Do you know what. My children are grown still I love reading all the articles on your website. Especially the handicapped children. It’s so exciting to see the pictures and to read the help they are receiving plus the young mothers who are always helping them and I’m here to say they have every right to. Thanks for the chance to vent. You really brighten me along the way. And thank you for your website.
Love, Dee Ruiz

Robin E.

says: Customer Service

Awww, thank you, Dee!

Angela R

says:

Thank you for the tips! I didn’t know about the free resources. I’m going to print some of those out!

Sarah

says:

We are really doing well with All About Reading this year. I hope we are as successful with All About Spelling too when we add it.

Jennifer

says:

Finding a program that is easy for the teacher to fit in is key!

Kate

says:

Great suggestions! We are excited to try out your program!

Christine M

says:

I have been looking at the All about Spelling Program for quite some time! These tips are so helpful!

Ericka Mason

says:

Thank you so much!! AAS has been a life saver and a breeze to use! We love this program!

Jamie M

says:

I think a huge help for my son was Step 4: choosing the right time. I let him decide when he is ready to work on spelling during the day. He might choose to knock it out first thing some days and other days he just needs more time to psych himself up. 😉 I also watch for signs he is wearing out. I’d rather have 8 positive engaged minutes than 20 minutes where he isn’t focused. AAS is the first program that has clicked for him.

Robin E.

says: Customer Service

I do something very similar, Jamie. I do require my kids get to spelling before lunch (they don’t do well with it in the afternoon), but they get to choose when in the morning we do it. It works very well for us.

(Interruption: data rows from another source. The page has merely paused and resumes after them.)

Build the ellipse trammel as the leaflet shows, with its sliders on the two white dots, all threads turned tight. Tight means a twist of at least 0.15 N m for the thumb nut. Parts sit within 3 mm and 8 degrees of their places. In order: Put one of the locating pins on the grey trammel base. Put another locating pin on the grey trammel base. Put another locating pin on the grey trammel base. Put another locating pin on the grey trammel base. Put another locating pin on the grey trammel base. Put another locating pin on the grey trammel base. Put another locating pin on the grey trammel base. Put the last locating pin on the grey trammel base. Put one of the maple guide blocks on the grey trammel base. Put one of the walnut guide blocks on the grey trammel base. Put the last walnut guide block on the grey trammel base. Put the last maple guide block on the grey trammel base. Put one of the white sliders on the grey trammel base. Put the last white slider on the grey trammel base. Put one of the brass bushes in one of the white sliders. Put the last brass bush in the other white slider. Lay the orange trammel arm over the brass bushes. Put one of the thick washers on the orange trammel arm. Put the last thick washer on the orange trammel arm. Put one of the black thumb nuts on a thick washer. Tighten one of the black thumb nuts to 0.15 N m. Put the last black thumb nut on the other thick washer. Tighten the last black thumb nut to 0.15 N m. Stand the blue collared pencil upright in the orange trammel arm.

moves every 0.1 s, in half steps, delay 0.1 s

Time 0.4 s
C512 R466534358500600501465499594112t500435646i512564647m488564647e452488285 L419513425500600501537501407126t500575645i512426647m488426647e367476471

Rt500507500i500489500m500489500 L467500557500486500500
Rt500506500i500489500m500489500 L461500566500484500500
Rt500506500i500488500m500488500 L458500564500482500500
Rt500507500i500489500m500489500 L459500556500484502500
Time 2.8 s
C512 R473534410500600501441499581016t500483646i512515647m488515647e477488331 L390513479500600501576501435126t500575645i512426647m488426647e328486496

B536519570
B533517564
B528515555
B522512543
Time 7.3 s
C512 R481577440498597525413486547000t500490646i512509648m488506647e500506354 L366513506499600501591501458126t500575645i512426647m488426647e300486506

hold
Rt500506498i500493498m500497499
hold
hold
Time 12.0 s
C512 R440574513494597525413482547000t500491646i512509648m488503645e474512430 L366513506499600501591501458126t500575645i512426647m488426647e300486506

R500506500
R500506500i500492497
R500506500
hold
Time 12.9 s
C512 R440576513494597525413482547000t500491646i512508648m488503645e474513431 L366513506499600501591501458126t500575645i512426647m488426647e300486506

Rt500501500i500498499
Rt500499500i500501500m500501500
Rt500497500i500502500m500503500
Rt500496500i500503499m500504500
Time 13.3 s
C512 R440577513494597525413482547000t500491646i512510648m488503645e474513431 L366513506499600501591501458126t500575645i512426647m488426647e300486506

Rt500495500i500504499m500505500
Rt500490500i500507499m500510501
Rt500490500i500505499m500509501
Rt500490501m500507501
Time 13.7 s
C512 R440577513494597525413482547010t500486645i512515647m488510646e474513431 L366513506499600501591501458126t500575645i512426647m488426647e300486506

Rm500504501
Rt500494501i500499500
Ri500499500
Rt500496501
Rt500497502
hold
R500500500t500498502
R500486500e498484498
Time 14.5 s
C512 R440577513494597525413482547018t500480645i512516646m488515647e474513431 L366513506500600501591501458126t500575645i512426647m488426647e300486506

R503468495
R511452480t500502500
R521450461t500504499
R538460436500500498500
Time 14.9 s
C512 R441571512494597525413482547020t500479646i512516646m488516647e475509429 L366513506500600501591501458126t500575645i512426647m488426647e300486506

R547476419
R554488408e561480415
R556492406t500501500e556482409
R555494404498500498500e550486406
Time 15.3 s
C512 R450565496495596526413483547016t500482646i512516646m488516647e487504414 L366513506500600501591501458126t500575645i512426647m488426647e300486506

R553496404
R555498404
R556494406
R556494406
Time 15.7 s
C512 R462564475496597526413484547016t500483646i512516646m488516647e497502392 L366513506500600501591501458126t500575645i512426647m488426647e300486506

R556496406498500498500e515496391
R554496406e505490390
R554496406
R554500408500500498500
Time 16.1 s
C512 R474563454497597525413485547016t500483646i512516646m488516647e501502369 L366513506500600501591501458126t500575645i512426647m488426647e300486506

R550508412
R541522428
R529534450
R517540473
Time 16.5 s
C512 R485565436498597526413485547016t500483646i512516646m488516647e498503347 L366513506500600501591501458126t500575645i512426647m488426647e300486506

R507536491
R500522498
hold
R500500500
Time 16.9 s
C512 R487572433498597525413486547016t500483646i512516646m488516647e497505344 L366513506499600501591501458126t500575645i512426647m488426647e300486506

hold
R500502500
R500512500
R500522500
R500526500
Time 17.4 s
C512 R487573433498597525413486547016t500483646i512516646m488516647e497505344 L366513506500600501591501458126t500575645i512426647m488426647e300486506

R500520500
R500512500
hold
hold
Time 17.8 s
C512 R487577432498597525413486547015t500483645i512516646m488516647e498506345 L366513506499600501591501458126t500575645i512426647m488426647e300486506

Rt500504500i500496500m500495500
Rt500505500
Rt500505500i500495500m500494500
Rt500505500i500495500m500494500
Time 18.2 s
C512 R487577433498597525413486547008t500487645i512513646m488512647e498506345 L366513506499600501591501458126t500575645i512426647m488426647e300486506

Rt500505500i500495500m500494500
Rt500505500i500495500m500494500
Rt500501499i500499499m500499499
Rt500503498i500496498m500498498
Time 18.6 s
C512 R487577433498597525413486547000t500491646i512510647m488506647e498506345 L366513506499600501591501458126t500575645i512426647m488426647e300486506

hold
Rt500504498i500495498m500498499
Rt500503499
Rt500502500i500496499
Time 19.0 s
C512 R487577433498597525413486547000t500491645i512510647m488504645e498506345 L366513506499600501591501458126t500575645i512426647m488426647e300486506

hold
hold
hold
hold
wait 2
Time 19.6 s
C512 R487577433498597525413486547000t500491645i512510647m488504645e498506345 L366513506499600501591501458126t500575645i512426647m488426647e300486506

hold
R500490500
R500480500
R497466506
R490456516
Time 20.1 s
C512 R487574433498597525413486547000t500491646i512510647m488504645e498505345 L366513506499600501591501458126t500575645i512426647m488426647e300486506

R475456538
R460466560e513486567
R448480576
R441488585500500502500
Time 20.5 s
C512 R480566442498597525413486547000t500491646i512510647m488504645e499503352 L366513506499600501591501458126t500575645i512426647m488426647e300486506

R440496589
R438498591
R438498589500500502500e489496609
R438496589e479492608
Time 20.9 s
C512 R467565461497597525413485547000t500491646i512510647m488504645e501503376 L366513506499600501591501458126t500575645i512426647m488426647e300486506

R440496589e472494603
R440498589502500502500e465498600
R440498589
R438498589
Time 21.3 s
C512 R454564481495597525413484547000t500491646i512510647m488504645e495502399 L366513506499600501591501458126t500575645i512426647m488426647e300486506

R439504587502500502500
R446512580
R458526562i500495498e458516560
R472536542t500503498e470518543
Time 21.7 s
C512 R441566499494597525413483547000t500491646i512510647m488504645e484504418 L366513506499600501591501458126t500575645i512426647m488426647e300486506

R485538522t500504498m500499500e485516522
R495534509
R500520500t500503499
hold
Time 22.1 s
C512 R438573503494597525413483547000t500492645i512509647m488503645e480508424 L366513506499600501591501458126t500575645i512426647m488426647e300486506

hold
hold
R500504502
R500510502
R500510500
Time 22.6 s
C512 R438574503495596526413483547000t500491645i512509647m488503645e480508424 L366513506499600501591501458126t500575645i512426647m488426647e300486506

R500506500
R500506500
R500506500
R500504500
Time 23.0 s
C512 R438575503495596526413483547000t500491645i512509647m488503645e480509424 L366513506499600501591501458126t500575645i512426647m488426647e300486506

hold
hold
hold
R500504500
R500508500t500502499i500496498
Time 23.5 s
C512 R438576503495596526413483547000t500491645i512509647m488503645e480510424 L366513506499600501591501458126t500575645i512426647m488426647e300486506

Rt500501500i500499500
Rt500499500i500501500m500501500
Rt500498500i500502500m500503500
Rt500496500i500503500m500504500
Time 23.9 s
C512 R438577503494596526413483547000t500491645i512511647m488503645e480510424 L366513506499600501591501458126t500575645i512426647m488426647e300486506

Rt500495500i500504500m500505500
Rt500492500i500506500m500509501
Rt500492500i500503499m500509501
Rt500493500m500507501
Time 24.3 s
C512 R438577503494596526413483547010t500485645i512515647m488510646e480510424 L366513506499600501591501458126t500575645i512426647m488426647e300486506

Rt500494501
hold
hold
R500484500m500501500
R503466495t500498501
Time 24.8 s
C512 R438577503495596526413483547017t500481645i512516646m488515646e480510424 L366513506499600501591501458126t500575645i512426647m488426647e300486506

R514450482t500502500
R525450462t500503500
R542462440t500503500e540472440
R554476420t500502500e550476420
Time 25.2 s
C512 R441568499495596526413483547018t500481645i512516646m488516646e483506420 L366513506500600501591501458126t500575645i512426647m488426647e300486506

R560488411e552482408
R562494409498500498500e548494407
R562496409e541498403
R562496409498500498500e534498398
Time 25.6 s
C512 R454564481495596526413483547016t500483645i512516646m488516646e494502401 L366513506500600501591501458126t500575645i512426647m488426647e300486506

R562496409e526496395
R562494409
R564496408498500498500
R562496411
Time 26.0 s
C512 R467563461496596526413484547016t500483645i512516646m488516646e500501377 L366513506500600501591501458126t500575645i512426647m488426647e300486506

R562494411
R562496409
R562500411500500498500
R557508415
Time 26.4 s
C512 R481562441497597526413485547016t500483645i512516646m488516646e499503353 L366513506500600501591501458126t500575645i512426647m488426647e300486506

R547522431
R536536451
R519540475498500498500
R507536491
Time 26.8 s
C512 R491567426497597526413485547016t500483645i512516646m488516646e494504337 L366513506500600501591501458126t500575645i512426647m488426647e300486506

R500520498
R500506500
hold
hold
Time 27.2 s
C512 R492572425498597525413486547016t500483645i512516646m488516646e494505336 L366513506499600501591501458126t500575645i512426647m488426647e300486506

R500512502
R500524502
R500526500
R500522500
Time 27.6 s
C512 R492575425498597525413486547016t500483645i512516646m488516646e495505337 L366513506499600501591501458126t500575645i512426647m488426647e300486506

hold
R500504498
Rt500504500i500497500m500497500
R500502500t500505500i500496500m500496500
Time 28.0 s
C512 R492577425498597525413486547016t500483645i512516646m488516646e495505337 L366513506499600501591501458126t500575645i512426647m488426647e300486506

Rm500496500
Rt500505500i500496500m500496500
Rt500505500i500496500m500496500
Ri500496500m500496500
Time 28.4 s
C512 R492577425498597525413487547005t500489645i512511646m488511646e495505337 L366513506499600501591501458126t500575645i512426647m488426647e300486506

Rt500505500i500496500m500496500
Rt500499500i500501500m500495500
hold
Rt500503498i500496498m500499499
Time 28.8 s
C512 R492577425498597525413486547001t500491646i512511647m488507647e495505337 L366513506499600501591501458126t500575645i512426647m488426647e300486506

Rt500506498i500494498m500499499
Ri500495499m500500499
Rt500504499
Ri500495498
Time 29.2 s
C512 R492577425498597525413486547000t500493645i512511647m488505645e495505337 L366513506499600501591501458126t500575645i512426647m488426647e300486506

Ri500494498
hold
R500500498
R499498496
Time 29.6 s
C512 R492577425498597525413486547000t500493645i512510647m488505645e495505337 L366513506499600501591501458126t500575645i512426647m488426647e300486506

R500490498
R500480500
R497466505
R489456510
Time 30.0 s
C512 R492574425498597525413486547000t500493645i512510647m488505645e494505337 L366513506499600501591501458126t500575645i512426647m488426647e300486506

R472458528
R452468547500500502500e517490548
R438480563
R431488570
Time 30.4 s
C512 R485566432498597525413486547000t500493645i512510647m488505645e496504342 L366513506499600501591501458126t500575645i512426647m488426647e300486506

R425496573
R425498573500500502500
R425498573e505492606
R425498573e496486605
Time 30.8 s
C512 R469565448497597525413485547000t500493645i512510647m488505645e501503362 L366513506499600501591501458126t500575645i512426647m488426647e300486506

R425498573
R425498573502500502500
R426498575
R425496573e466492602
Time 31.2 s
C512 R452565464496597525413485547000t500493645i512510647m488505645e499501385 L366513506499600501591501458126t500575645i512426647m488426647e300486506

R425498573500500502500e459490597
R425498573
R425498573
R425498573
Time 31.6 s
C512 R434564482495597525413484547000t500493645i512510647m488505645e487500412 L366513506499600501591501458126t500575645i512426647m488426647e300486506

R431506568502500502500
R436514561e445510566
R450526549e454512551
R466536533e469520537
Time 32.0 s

And I too will stop a lesson early if it is going poorly. I had to do so earlier this week, in fact. The next day we picked up where we left off and things went perfectly. It was worth it.

Amber

says:

We appreciate all of your fun printables!

Jody R.

says:

Great suggestions. I need to turn my phone off as I know half our problems with spelling is my own distraction.

Edith

says:

Where was that when i was young????? Awsome

Robin E.

says: Customer Service

I know, Edith. I’ve wondered the same thing. 😊

Dawn Goodno

says:

Great tips!

Jennifer

says:

I have no tips other than to say I hated spelling and hope my children don’t!

Rena Walter

says:

These are great ideas, I’ll try them out.

Maria

says:

Love the spelling program and can’t wait to start the reading program.

JoAnna

says:

Great suggestions! Thank you.

ALogan

says:

Can’t wait to start this program

kelly

says:

very informative

JWood

says:

We love the fun free resources!

Denice Kienbaum

says:

My kids ask to do this spelling program

Lindsey Thornton

says:

We finished AAS level one and can’t wait to start level 2. It compliments the reading program so well!

Lauren M.

says:

Love this!

Kimberly

says:

I have been interested in checking out this program😊

Kaitlin

says:

Almost finished with Level 1 and it’s going great!

Julia V. Hilts

says:

Great article! Thank you!

Laura

says:

Thanks for all the helpful tips! We love your curriculum!

Very helpful information I plan on using it when I begin teaching my son spelling

Susan Eggers

says:

Great tips! Having a systematic and enjoyable spelling curriculum helps a lot, too!